Last week, StatsSA data showed South Africa’s seasonally adjusted real mining production increasing 3.8% month-on-month in September. This followed an increase of 3.3% in August, with the biggest production increases for September in iron ore, diamonds, and non-metallic minerals that include limestone, sand, and cements.
Now, Bongani Motsa, senior economist at the Minerals Council, has said that Trump’s re-election after the November 5 poll is expected to “ensure the world’s largest economy is more inward-looking” than the approach propagated under the Joe Biden administration.
“While early days, this could have adverse implications for global trade and GDP growth,” said Motsa.

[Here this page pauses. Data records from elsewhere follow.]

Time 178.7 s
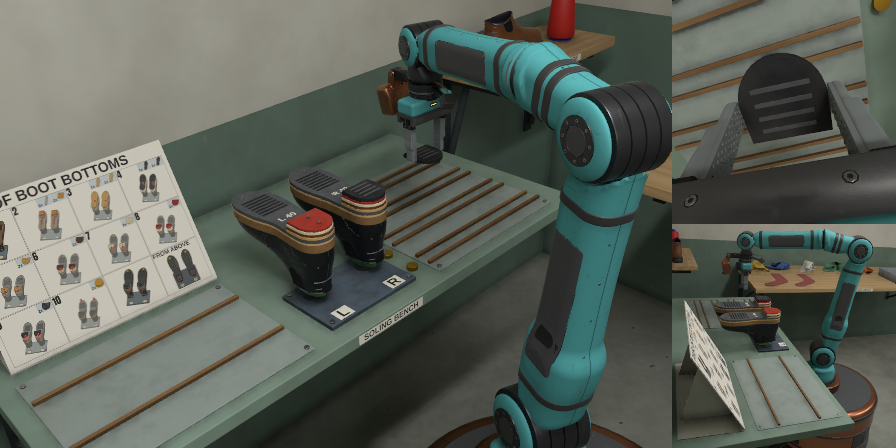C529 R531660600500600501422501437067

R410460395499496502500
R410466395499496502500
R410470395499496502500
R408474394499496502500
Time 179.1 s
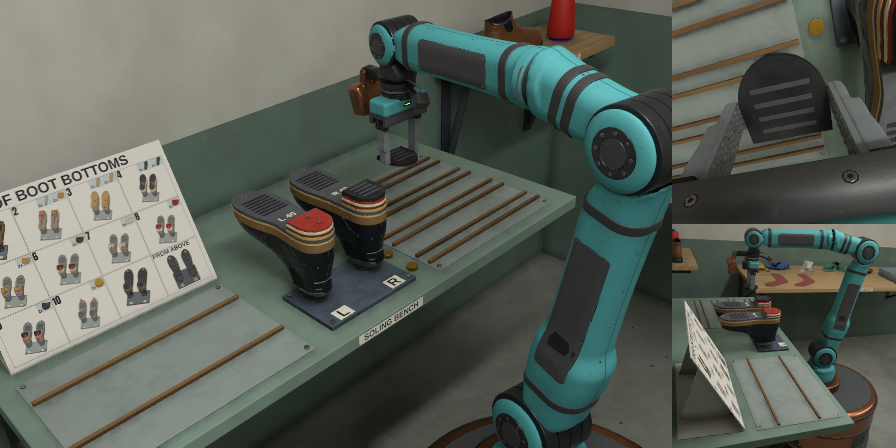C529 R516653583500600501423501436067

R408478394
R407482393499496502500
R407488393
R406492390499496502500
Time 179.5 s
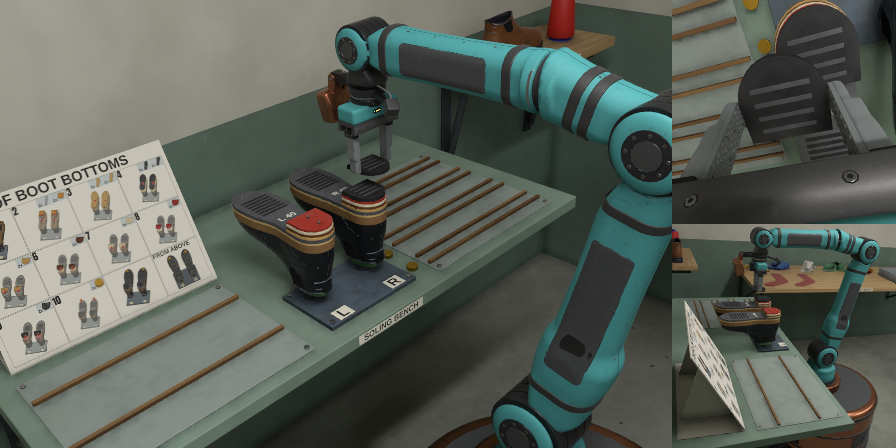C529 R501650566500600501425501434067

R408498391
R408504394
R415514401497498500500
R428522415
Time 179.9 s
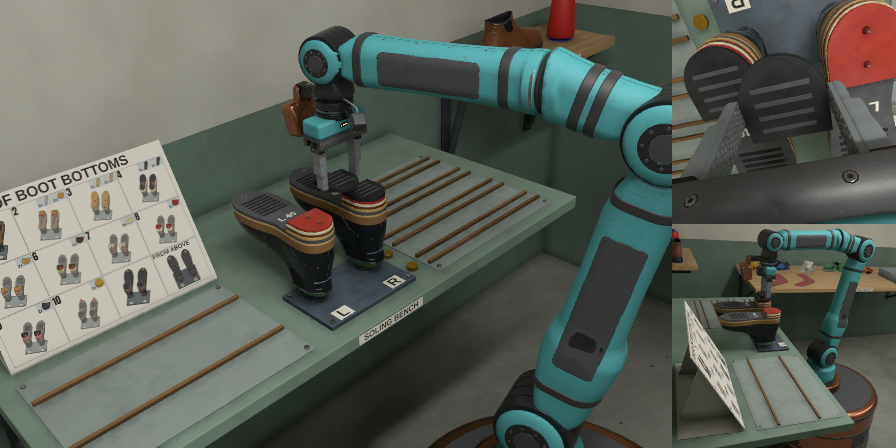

This was despite the ramp-up in South Africa’s minerals production for September as well as for the third quarter period.
After contracting in the first quarter and second quarter of 2024, consequently subtracting from overall GDP, South Africa’s real mining production increased 1% in the third quarter and is expected to provide support for GDP for the third quarter period.
“Mining will support GDP in Q3,” explained Motsa.
Iron ore is one South African produced mineral that is set to be impacted by the re-election of Trump. The US administration under Trump was likely to “negatively affect China’s exports of manufactured goods.”
“Iron ore is an input into steel manufacturing and most of China’s goods exports use steel as an input. This might affect South Africa’s iron ore exports to China, as well as other minerals such as chrome and manganese that feed into the Chinese stainless-steel sector,” said Motsa.
Despite elevated gold prices, South Africa’s domestic gold production has been “on a structural decline” over the past few months.
This comes as input costs have become a major concern for local producers, including electricity costs that continue to increase by more than domestic and global consumer inflation.
Labour cost increases also continue to be a challenge as wage settlements are typically above CPI inflation, said the Minerals Council.
Nonetheless, Motsa expects the currently higher gold price to provide some respite. The gold price is in the short to medium term expected to remain buoyant.
South African PGM producers have been ramping up output, and the Minerals Council expects this trend to stabilise “as the move to battery electric vehicles is likely to slow down on account of Trump winning the presidency” in the US.
The South African coal sector was, however, faced with diverging trends, with the improved Eskom plant performance boosting the demand for coal. However, rail and port problems continue to hamper exports, especially at current prices that make trucking coal less viable for miners of the commodity.